A large minority of Tesla Inc. (TSLA) investors urged the electric-car maker to have annual elections for its directors, a major rebuke to the company's CEO, Elon Musk, according to a securities filing on Thursday.
At issue is an activist shareholder proposal submitted for consideration by a group of Connecticut pension funds that would require Tesla's entire board to come up for election every year, as opposed to staggered three-year terms.
According to a securities filing, roughly 30% of the for and against vote backed the shareholder proposal, which was submitted by the Connecticut Retirement Plans & Trust Funds.
However, the actual vote was much higher. According to Connecticut State Treasurer Denise Nappier, about 47% of the votes not controlled by directors and officers backed the measure. Musk himself owns a 22% stake. "Independent shareholders gave Tesla a clear message: it's time to sharpen the company's governance profile and strengthen board member accountability to shareholders, whose interests they are elected to represent," she said.
Two major shareholder advisory firms, Institutional Shareholder Services Inc. and Glass, Lewis & Co., recommended that investors back the Connecticut investor effort.
The shareholder proposal is non-binding, which means Tesla is under no obligation to change its governance structure in response to any investor opposition. Nevertheless, the large vote of opposition shows that many investors aren't happy with the company's governance structure.
Activist investors and governance experts prefer annual director elections, in part because they contend that board members should be accountable to investors on an annual basis.
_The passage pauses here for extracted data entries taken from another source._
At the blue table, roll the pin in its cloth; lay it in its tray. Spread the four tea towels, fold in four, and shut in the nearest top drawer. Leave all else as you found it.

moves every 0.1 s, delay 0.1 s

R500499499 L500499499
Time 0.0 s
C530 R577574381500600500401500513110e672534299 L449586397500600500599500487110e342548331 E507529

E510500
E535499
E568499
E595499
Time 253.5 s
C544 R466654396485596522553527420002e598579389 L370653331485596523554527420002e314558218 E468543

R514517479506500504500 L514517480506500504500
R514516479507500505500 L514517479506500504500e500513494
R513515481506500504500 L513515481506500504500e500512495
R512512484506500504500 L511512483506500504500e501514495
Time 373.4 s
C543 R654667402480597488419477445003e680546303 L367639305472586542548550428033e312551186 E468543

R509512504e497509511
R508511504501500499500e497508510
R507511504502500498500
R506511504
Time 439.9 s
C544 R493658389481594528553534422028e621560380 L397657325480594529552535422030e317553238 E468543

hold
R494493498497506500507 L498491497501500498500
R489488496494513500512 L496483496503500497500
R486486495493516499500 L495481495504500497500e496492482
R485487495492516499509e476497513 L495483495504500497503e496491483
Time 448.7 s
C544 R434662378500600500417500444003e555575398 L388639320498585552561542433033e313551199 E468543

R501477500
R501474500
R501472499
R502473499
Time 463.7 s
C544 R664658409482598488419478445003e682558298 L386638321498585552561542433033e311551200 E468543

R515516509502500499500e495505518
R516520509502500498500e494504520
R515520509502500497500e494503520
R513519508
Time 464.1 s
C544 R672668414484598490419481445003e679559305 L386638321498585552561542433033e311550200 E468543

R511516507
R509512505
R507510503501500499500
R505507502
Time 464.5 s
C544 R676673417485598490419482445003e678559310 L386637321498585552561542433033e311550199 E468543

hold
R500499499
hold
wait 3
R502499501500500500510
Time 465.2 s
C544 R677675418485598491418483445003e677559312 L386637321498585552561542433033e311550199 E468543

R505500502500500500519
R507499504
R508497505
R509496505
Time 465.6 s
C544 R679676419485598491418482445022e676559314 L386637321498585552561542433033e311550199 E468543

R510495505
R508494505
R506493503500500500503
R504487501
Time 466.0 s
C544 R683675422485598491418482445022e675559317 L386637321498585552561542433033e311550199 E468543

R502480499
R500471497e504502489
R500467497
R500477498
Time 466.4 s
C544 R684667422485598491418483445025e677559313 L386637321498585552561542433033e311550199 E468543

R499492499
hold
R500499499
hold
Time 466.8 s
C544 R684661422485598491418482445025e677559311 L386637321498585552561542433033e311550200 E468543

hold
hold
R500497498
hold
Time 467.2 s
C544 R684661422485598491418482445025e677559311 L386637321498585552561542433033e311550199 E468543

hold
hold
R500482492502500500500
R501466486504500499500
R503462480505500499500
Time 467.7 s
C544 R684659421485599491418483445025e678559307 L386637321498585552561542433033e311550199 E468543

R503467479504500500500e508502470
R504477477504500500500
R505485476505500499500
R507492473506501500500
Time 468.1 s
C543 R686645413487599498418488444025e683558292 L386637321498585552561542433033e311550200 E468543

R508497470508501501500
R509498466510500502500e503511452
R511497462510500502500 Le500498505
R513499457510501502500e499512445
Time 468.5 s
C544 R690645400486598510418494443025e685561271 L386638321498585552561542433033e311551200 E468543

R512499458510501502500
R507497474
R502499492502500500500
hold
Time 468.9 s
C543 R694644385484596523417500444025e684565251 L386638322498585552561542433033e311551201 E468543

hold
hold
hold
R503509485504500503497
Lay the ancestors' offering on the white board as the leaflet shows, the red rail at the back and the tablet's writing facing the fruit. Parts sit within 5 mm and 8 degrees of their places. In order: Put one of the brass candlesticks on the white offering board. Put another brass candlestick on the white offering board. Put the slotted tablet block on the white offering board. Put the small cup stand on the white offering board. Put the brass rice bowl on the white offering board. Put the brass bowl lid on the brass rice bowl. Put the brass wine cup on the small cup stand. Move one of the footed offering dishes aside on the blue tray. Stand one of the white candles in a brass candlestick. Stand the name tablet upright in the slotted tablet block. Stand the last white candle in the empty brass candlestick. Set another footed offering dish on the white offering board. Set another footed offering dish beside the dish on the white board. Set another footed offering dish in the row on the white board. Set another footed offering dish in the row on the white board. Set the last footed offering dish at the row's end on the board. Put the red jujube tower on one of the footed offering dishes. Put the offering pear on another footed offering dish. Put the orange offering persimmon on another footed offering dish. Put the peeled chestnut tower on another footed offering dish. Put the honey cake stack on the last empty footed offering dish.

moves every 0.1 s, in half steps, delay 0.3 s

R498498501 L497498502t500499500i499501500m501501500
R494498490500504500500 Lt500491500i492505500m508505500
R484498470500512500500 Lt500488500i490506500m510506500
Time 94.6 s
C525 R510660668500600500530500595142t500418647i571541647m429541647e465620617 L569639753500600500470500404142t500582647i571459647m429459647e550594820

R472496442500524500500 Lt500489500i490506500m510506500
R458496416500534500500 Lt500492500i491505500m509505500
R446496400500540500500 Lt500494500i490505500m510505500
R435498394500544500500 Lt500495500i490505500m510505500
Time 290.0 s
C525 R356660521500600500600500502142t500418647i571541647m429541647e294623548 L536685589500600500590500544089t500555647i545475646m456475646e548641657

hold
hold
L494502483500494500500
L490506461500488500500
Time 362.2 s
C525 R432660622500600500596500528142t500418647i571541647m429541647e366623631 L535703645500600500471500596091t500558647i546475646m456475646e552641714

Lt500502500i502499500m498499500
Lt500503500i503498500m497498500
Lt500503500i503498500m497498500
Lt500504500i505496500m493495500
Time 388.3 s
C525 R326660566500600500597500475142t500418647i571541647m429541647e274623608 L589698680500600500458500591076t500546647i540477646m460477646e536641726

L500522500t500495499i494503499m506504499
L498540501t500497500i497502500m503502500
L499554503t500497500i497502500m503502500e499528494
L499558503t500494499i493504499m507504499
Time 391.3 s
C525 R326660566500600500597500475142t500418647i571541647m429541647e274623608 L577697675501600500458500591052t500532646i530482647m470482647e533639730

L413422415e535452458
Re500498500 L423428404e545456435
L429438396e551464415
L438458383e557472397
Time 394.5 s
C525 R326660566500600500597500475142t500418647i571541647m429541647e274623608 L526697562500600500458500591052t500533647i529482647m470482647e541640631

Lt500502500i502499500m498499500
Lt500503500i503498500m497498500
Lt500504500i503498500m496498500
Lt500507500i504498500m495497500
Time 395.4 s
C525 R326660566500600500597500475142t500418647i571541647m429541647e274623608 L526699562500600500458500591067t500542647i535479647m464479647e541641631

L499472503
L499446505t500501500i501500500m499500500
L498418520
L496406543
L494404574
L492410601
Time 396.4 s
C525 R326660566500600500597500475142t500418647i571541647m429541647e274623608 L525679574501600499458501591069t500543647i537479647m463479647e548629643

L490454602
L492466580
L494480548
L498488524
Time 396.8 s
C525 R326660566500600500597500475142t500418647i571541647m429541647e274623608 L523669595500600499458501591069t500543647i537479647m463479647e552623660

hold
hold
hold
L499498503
Also, shareholders criticized Tesla's board, arguing that a large minority of the electric-car maker's board have personal or professional connections to Musk. An overly cozy board may not provide adequate oversight over Musk in the years to come. Institutional investors who have raised concerns in the past including the California State Teachers' Retirement System, CtW Investment Group, and Hermes Equity Ownership Services.
Nevertheless, Tesla opposed the declassification proposal arguing that staggered three-year terms help the company execute its mission, which is to "accelerate the world's transition to sustainable energy." The company said in its defense that staggered elections help with the long-term strategic planning the board needs. "By providing directors with staggered three-year terms, our current board structure allows our directors to maximize the interests of the company and our stockholders over the long-term, without being distracted by special interests that seek only short-term returns," Tesla said.
However, a large number of corporations, particularly larger ones, are destaggering their director elections in response to institutional investor demands. Research produced by the Council of Institutional Investors shows that only 24% of Russell 1000 companies, those businesses with larger market capitalizations, have classified boards.
Tesla's stock fell 3.4% to $357.45 at Friday's close.